ANGELA MARIA MORAES SALAZAR DECISÃO Cuida-se de Apelação Cível interposta por Banco Bradesco Financiamentos S/A em face da sentença de ID n.º 10440660, que, nos autos da ação declaratória de inexistência de débito c/c repetição de indébito c/c indenização por danos morais proposta por Raimundo Pereira da Silva, julgou parcialmente procedentes os pedidos autorais, nos seguintes termos: “Ante o exposto, e nos termos do art. 487, inciso I, do CPC/2015, julgo parcialmente procedentes os pedidos formulados na inicial para: 1. determinar o cancelamento do contrato impugnado nestes autos, caso ainda vigente, relativo ao empréstimo em questão, no prazo de 10 (dez) dias, sob pena de multa diária no valor de R$200,00 (duzentos reais), limitada ao montante de R$10.000,00 (dez mil reais); 2.
Condenar o réu ao pagamento em dobro das parcelas adimplidas pela parte demandante (art. 42, parágrafo único, do CDC), cujo valor deverá ser apresentado na fase de cumprimento de sentença acompanhado de prova documental atestando o quantitativo de parcelas pagas.

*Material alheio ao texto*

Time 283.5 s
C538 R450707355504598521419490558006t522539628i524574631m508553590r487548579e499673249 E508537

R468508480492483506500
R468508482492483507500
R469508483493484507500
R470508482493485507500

Sobre o dano material deverão incidir juros de mora a partir da citação e correção monetária a partir do efetivo prejuízo (pagamento das parcelas), ambos pelo INPC; 3.
Condenar o requerido ao pagamento da importância de R$3.000,00 (três mil) reais a título de danos morais, que deverá ser acrescida de juros moratórios a partir do evento danoso (Súmula 54 do STJ) e correção monetária a partir desta sentença (arbitramento – Súmula 362 do STJ), corrigidos pelo INPC.

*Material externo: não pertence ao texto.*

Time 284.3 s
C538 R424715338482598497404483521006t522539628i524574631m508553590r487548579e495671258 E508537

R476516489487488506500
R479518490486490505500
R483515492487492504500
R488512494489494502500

Condeno o réu ao pagamento das custas e honorários advocatícios, fixando estes em 10% sobre o valor da condenação (art. 85, §2º, do CPC/2015).
Publique-se.
Registre-se.
Intimem-se.” Em suas razões recursais de ID n.º 10440664, o apelante sustenta, em síntese que: a apelada não comprovou fato constitutivo de seu direito; não houve prática de ato ilícito pelo Banco; ausência de abusividade da cobrança ou má-fé que justifique a devolução em dobro; inexistência de danos sofridos pela parte autora; e, quantum indenizatório desarrazoado e desproporcional.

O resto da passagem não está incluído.